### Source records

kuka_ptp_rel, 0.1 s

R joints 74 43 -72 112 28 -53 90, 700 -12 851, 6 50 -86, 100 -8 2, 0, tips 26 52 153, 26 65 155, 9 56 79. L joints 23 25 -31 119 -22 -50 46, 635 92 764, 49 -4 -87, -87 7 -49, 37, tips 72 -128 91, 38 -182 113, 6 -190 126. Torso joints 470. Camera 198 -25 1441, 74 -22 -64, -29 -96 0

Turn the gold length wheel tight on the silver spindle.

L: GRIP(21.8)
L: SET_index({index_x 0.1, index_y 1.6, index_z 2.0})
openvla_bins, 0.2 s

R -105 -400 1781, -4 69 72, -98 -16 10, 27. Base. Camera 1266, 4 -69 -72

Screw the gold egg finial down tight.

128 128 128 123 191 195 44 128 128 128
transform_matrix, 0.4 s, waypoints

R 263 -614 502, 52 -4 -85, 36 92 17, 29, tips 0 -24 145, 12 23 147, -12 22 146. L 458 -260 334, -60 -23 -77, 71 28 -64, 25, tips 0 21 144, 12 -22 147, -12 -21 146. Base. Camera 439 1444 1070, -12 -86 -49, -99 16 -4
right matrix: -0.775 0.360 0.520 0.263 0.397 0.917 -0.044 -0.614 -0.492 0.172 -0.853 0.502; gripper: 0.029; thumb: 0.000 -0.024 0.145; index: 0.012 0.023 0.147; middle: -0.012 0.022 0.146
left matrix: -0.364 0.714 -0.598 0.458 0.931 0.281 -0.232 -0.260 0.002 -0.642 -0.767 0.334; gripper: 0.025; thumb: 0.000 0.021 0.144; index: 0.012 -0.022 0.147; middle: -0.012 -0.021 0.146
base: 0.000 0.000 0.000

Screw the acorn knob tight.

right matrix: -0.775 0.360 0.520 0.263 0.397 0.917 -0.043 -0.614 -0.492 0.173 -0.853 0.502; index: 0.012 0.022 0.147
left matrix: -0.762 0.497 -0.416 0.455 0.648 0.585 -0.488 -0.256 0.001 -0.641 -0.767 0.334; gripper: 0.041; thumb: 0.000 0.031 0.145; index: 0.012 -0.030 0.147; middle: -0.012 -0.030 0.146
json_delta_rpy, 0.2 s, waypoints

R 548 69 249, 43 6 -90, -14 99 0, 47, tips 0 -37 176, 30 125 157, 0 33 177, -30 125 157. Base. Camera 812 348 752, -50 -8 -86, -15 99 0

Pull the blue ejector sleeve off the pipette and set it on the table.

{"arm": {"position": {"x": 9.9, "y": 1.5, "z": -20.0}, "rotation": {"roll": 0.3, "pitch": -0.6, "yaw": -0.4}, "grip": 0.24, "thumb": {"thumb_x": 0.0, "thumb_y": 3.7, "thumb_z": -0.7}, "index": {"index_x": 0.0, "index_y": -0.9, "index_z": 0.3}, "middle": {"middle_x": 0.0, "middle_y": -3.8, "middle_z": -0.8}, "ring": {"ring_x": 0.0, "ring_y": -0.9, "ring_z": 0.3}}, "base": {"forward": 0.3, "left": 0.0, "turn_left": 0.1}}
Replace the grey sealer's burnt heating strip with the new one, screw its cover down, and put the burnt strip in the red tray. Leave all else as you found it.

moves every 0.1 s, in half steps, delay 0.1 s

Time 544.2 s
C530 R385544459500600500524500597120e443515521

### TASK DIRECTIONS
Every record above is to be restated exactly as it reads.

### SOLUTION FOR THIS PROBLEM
kuka_ptp_rel, 0.1 s

R joints 74 43 -72 112 28 -53 90, 700 -12 851, 6 50 -86, 100 -8 2, 0, tips 26 52 153, 26 65 155, 9 56 79. L joints 23 25 -31 119 -22 -50 46, 635 92 764, 49 -4 -87, -87 7 -49, 37, tips 72 -128 91, 38 -182 113, 6 -190 126. Torso joints 470. Camera 198 -25 1441, 74 -22 -64, -29 -96 0

Turn the gold length wheel tight on the silver spindle.

L: GRIP(21.8)
L: SET_index({index_x 0.1, index_y 1.6, index_z 2.0})
openvla_bins, 0.2 s

R -105 -400 1781, -4 69 72, -98 -16 10, 27. Base. Camera 1266, 4 -69 -72

Screw the gold egg finial down tight.

128 128 128 123 191 195 44 128 128 128
transform_matrix, 0.4 s, waypoints

R 263 -614 502, 52 -4 -85, 36 92 17, 29, tips 0 -24 145, 12 23 147, -12 22 146. L 458 -260 334, -60 -23 -77, 71 28 -64, 25, tips 0 21 144, 12 -22 147, -12 -21 146. Base. Camera 439 1444 1070, -12 -86 -49, -99 16 -4
right matrix: -0.775 0.360 0.520 0.263 0.397 0.917 -0.044 -0.614 -0.492 0.172 -0.853 0.502; gripper: 0.029; thumb: 0.000 -0.024 0.145; index: 0.012 0.023 0.147; middle: -0.012 0.022 0.146
left matrix: -0.364 0.714 -0.598 0.458 0.931 0.281 -0.232 -0.260 0.002 -0.642 -0.767 0.334; gripper: 0.025; thumb: 0.000 0.021 0.144; index: 0.012 -0.022 0.147; middle: -0.012 -0.021 0.146
base: 0.000 0.000 0.000

Screw the acorn knob tight.

right matrix: -0.775 0.360 0.520 0.263 0.397 0.917 -0.043 -0.614 -0.492 0.173 -0.853 0.502; index: 0.012 0.022 0.147
left matrix: -0.762 0.497 -0.416 0.455 0.648 0.585 -0.488 -0.256 0.001 -0.641 -0.767 0.334; gripper: 0.041; thumb: 0.000 0.031 0.145; index: 0.012 -0.030 0.147; middle: -0.012 -0.030 0.146
json_delta_rpy, 0.2 s, waypoints

R 548 69 249, 43 6 -90, -14 99 0, 47, tips 0 -37 176, 30 125 157, 0 33 177, -30 125 157. Base. Camera 812 348 752, -50 -8 -86, -15 99 0

Pull the blue ejector sleeve off the pipette and set it on the table.

{"arm": {"position": {"x": 9.9, "y": 1.5, "z": -20.0}, "rotation": {"roll": 0.3, "pitch": -0.6, "yaw": -0.4}, "grip": 0.24, "thumb": {"thumb_x": 0.0, "thumb_y": 3.7, "thumb_z": -0.7}, "index": {"index_x": 0.0, "index_y": -0.9, "index_z": 0.3}, "middle": {"middle_x": 0.0, "middle_y": -3.8, "middle_z": -0.8}, "ring": {"ring_x": 0.0, "ring_y": -0.9, "ring_z": 0.3}}, "base": {"forward": 0.3, "left": 0.0, "turn_left": 0.1}}
Replace the grey sealer's burnt heating strip with the new one, screw its cover down, and put the burnt strip in the red tray. Leave all else as you found it.

moves every 0.1 s, in half steps, delay 0.1 s

Time 544.2 s
C530 R385544459500600500524500597120e443515521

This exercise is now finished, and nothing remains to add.